Over the past few years, Facebook has been on the receiving end of various allegations due to their aggressive tracking practices on their users. Information has been touted to be worth more than gold in our current times, and Facebook, along with its myriads of other platforms they own, has been using practices that are borderline unethical to ensure they know what their users are doing, both on their platforms and also on other platforms that they do not necessarily own.
A new study from Mozilla has now been announced with the aim of fighting against these off-site trackers from Facebook by tracking them back. Mozilla’s researchers call the study “Facebook Pixel Hunt” and it will seek to track the company’s immense web-wide tracking network and investigate the intel Facebook is collecting on users.
As Gizmodo reports, the study is focused on a piece of tracking tech known as the “Facebook Pixel” hence the study being given the same name. These tiny pieces of tech are buried in millions of sites across the web from online stores to news outlets; therefore, there is a very big chance they already have your data, even though you stopped using Facebook in 2012.
In exchange for these millions of sites hosting a free pixel from Facebook, the social media giant then shares with them data collected. This enables the websites to have a similar ability to Facebook’s in accurately tracking their own users, while also being able to micro-target them with ads based on their browser patterns.
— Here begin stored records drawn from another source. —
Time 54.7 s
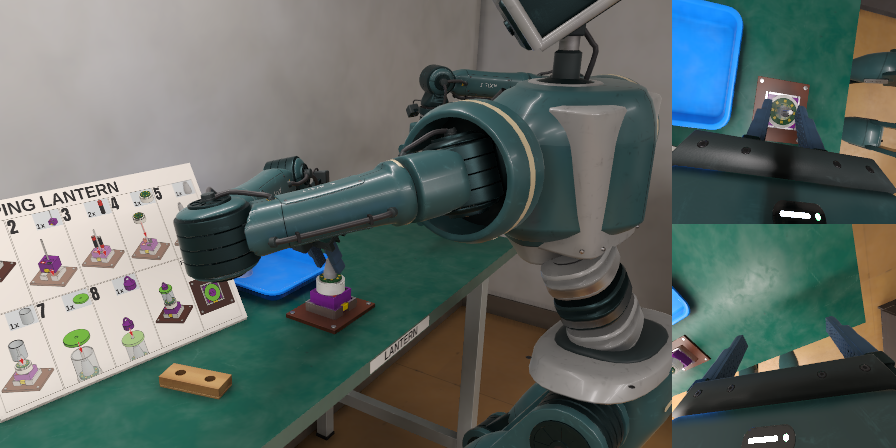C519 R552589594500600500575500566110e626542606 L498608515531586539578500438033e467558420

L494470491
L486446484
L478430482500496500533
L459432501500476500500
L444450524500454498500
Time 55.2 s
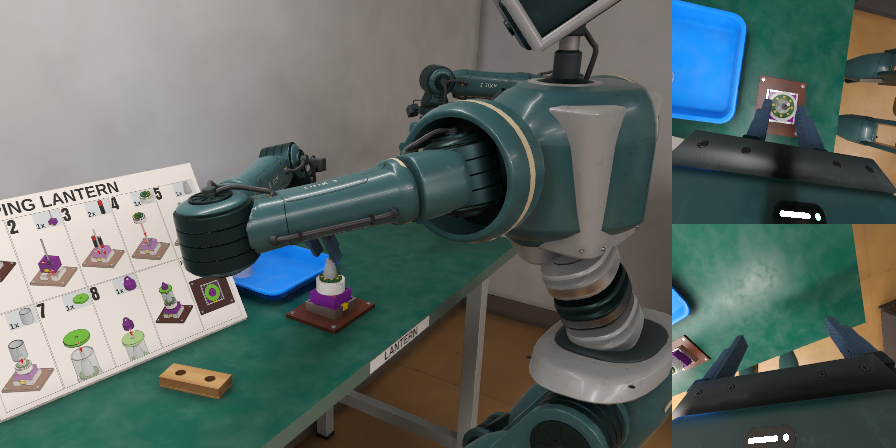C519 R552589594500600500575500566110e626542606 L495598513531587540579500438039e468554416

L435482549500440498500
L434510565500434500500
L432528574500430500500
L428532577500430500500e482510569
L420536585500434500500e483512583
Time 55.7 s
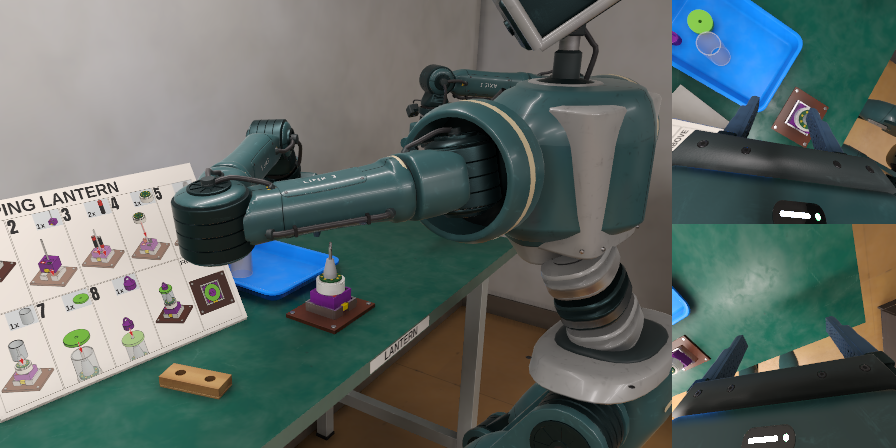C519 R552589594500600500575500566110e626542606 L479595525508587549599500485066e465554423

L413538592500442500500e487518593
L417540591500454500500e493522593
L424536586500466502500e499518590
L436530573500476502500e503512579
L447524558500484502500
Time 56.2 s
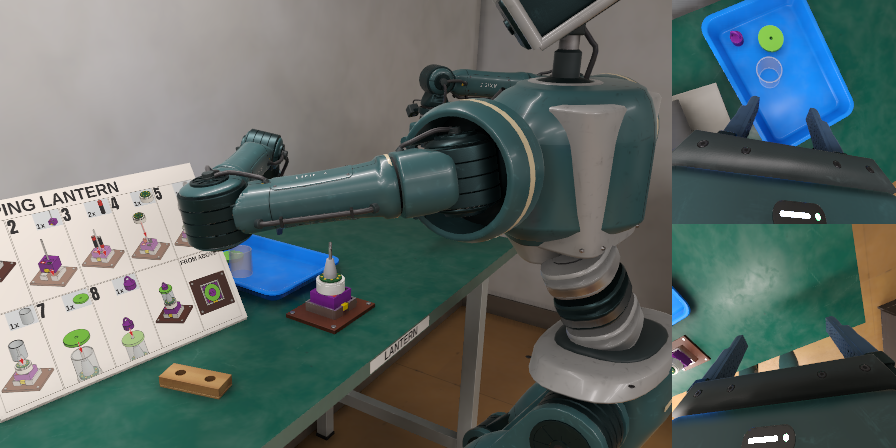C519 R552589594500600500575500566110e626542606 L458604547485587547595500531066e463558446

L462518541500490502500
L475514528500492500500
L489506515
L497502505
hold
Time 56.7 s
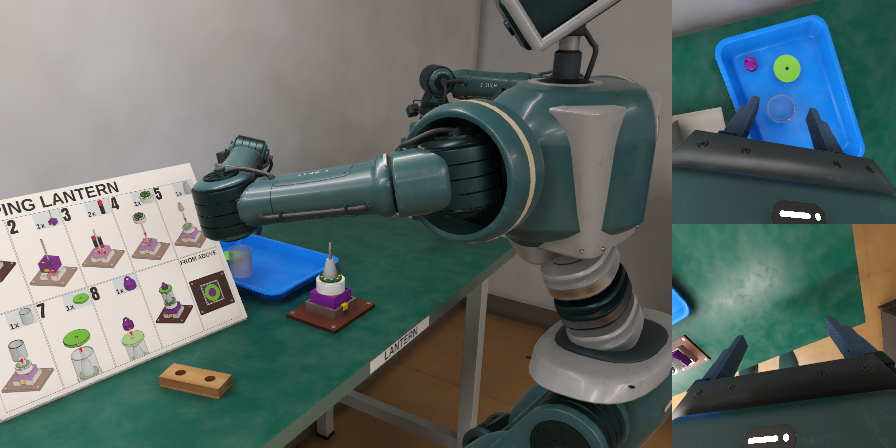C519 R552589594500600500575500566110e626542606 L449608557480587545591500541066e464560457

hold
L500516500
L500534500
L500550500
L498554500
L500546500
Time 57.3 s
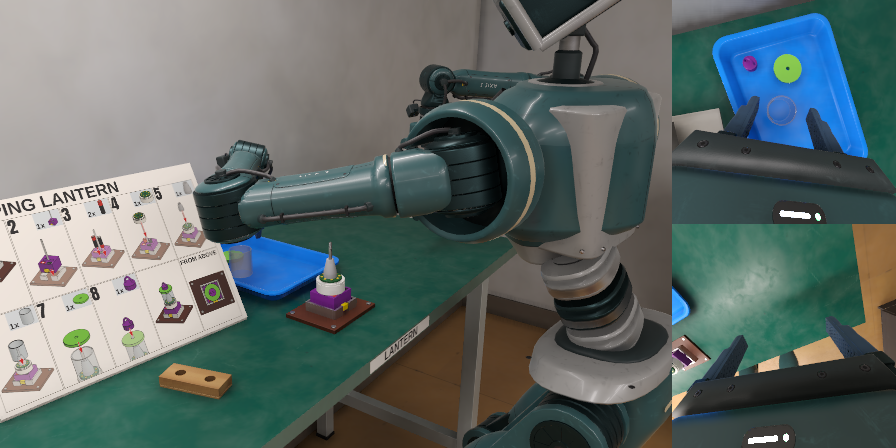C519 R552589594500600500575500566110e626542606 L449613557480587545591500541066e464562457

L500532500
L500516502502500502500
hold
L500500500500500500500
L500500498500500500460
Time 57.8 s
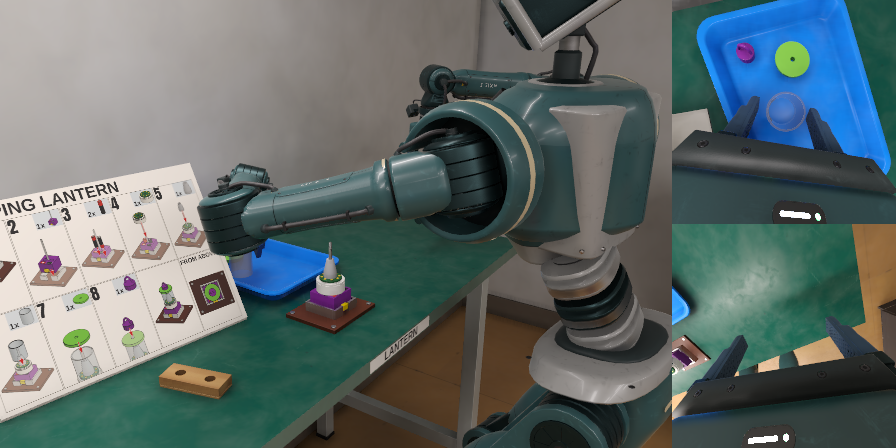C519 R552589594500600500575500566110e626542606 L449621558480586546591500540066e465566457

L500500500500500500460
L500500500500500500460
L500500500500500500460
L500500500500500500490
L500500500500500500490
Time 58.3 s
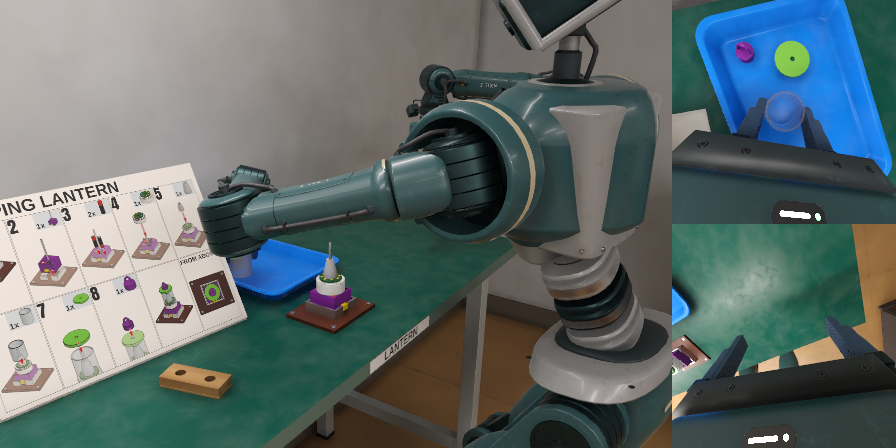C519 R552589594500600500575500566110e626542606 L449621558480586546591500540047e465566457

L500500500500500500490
If a visitor on these websites already has an account on Facebook, or on any other platform owned by Facebook, information obtained from the visitor is then combined with what Facebook already knows about the person. In cases where an individual happens to have no account with any platform owned by the company, the data is still collected and a “shadow profile” is created to represent that particular user.
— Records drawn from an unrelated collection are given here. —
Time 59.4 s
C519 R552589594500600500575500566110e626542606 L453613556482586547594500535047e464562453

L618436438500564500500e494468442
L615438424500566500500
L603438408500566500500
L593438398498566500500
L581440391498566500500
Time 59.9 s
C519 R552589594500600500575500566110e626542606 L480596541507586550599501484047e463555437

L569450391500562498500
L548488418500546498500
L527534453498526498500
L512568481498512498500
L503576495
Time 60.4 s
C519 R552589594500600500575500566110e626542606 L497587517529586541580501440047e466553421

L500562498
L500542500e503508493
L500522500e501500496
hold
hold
Should you be interested in what the researchers at Mozilla are doing and want to join in the study, simply download the free extension called Mozilla Rally. The extension is only available on Firefox, and it will scoop up any data being collected by Facebook’s pixels as you browse various websites on the internet.
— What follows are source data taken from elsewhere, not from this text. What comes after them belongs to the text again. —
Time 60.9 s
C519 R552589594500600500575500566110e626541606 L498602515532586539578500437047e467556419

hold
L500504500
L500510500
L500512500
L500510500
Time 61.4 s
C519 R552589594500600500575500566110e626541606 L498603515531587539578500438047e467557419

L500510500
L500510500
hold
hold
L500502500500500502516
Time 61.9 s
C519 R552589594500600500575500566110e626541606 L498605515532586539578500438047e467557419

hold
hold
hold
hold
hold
The extension will also keep track of the amount of time spent on different web pages, the URLs that the browser visits, amongst other things. However, Mozilla has made it clear that all the data being exported will be de-identified and will also not be shared by other third parties not relevant to the study.
It will be interesting to see how Facebook reacts to the study, or whether they will choose to just ignore it and continue doing what they have always done. Mozilla has also carried other studies in the same line in the past, including studying YouTube’s recommendations algorithm in order to identify what sort of content the company is pushing on its users. Most recently, they carried out a study on how various users tap into political news stories and also stories about the pandemic.